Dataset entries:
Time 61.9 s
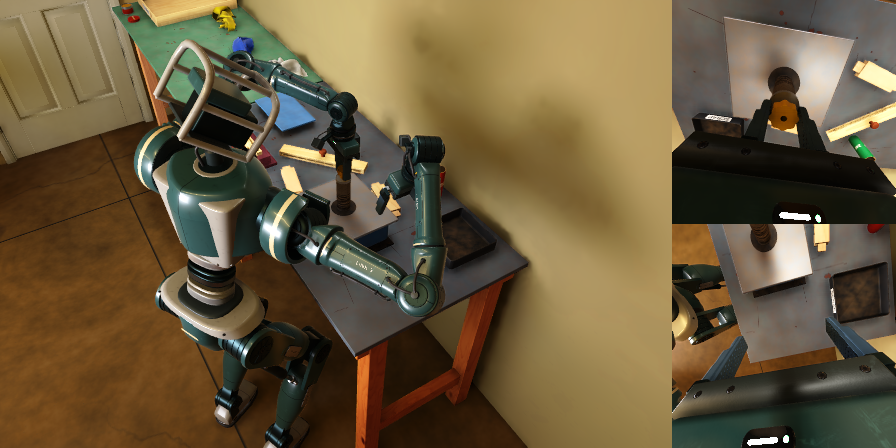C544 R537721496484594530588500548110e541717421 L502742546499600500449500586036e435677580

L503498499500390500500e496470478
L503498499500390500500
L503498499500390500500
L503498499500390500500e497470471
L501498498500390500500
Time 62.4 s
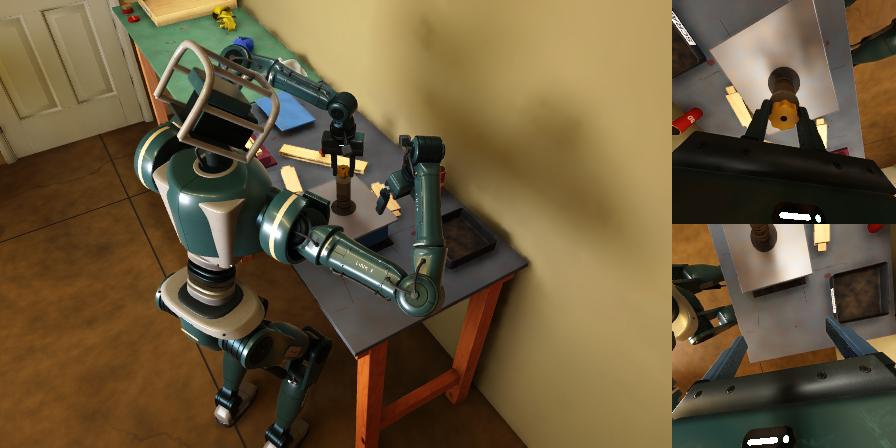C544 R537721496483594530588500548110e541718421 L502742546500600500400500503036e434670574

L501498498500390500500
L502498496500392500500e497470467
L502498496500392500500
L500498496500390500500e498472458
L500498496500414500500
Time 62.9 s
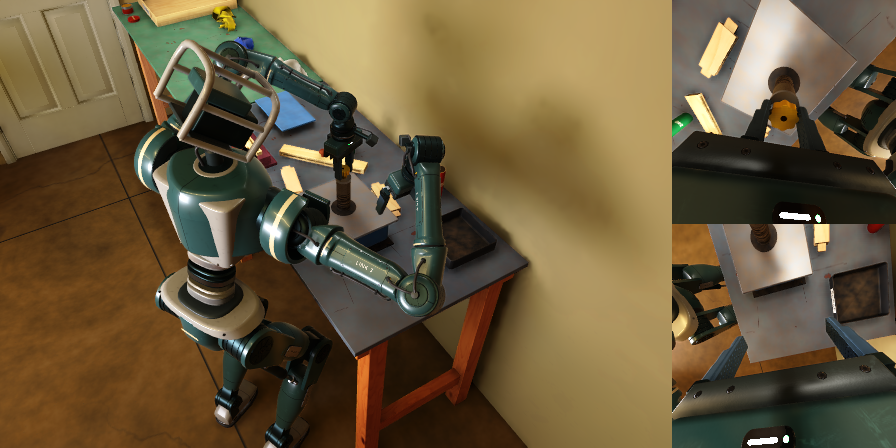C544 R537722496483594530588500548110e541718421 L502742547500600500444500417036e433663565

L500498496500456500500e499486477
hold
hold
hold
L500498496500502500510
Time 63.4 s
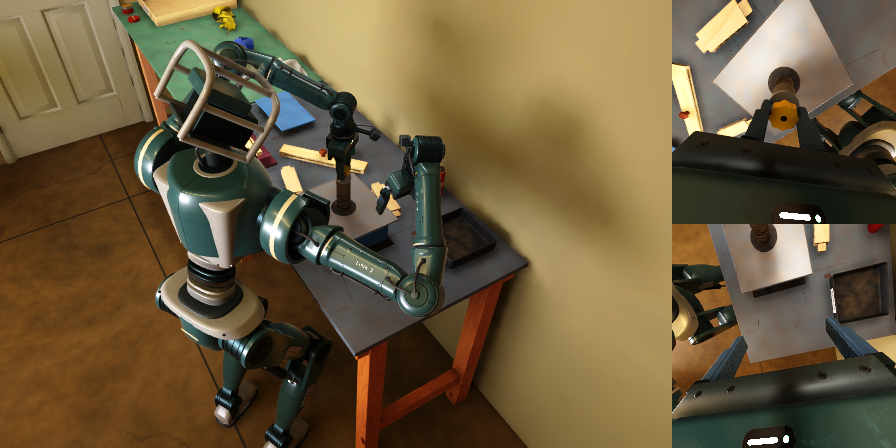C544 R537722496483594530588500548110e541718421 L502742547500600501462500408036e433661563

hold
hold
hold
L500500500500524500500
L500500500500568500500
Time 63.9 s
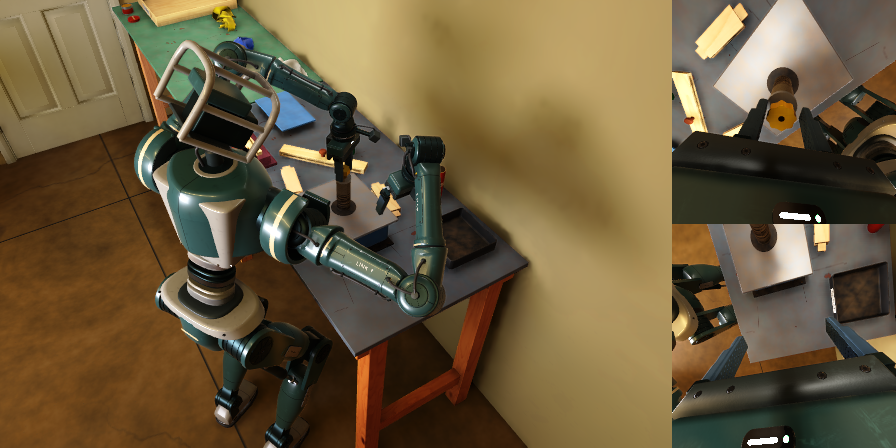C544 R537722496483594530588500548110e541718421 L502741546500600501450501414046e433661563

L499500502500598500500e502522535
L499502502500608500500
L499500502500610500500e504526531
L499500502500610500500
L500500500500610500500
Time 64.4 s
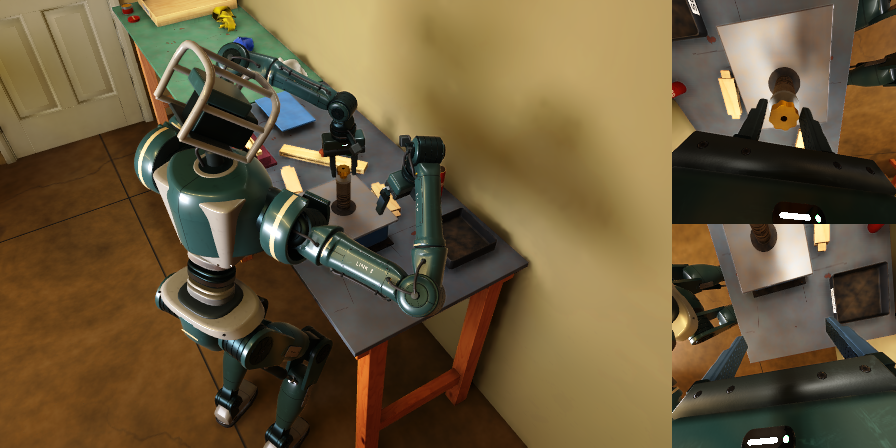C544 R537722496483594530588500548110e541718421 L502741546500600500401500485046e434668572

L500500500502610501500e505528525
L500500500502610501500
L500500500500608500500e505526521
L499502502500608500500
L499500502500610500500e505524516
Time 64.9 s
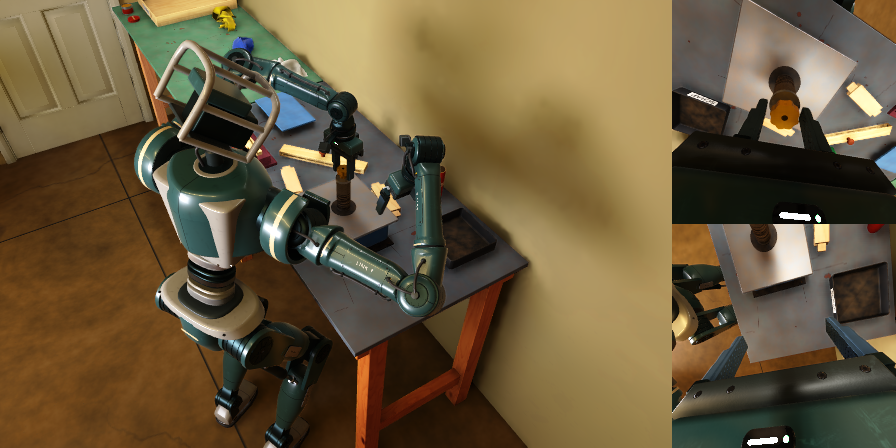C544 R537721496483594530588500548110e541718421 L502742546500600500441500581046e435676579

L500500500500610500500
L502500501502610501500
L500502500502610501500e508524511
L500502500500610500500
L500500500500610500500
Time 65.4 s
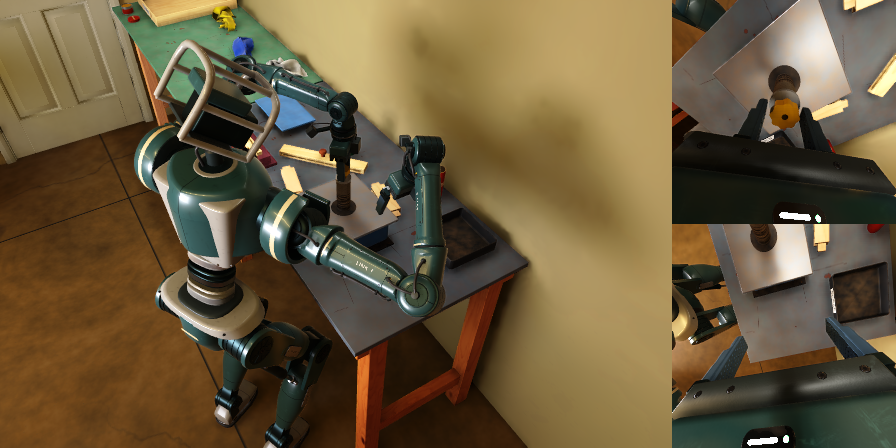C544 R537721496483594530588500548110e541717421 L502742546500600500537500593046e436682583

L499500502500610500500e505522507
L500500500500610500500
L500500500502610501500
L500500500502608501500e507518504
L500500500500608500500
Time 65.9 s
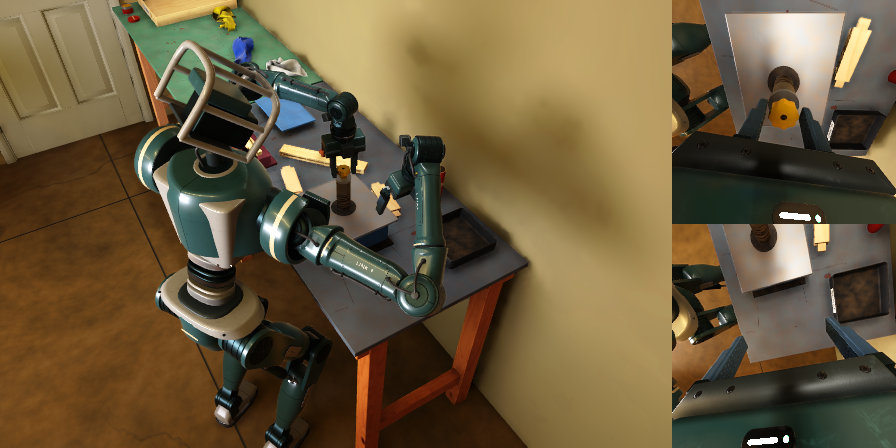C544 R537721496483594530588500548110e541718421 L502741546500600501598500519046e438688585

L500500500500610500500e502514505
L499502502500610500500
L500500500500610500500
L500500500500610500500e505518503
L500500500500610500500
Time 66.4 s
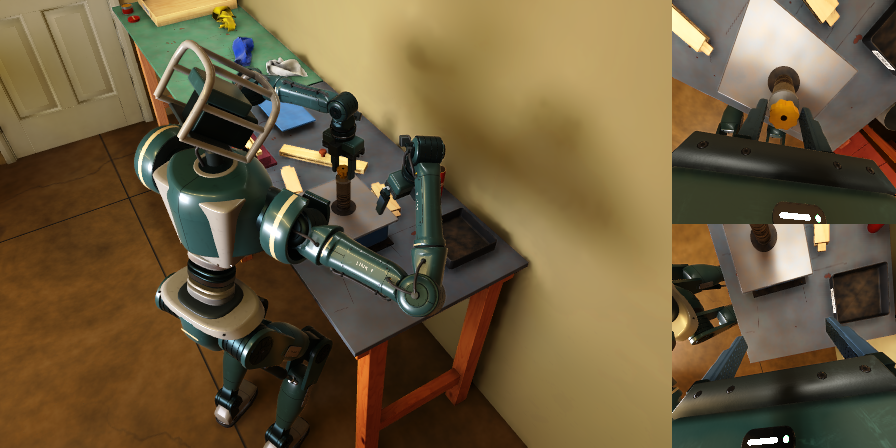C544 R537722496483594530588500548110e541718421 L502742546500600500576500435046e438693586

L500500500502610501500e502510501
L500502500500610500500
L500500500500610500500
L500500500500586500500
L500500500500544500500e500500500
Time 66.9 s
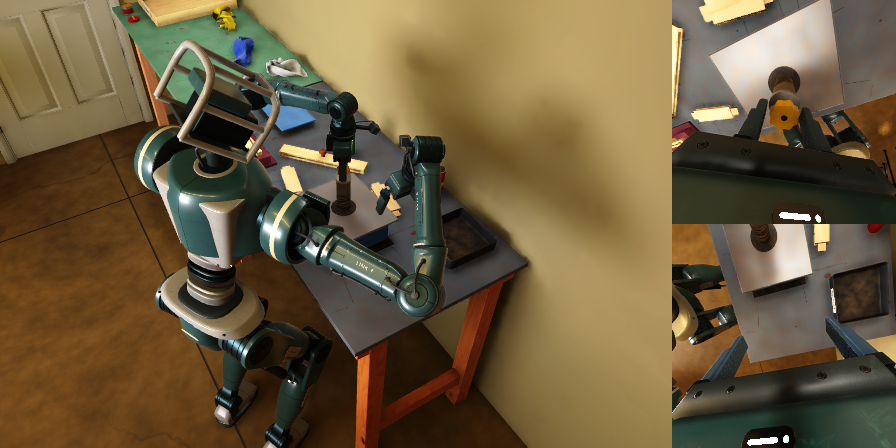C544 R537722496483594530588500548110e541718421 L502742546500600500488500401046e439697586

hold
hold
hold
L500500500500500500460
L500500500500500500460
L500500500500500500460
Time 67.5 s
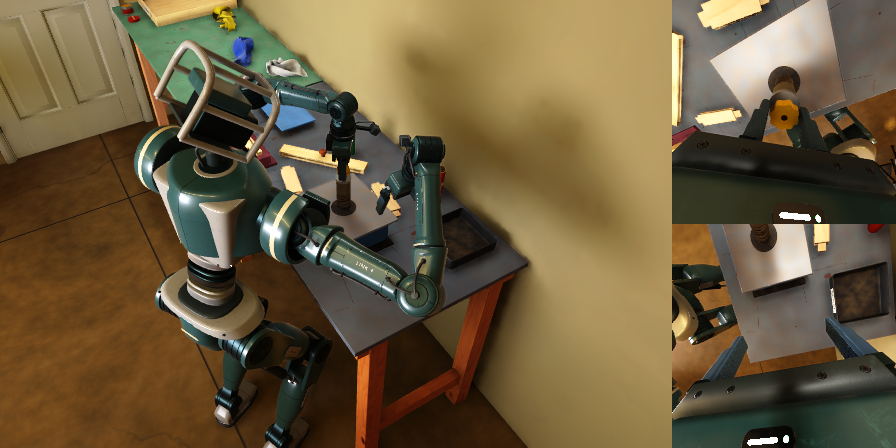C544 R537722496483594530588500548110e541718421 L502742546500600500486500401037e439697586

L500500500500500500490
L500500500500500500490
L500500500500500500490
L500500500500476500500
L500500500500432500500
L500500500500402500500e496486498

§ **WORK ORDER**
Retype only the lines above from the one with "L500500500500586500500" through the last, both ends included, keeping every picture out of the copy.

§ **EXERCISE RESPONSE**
L500500500500586500500
L500500500500544500500e500500500
Time 66.9 s
C544 R537722496483594530588500548110e541718421 L502742546500600500488500401046e439697586

hold
hold
hold
L500500500500500500460
L500500500500500500460
L500500500500500500460
Time 67.5 s
C544 R537722496483594530588500548110e541718421 L502742546500600500486500401037e439697586

L500500500500500500490
L500500500500500500490
L500500500500500500490
L500500500500476500500
L500500500500432500500
L500500500500402500500e496486498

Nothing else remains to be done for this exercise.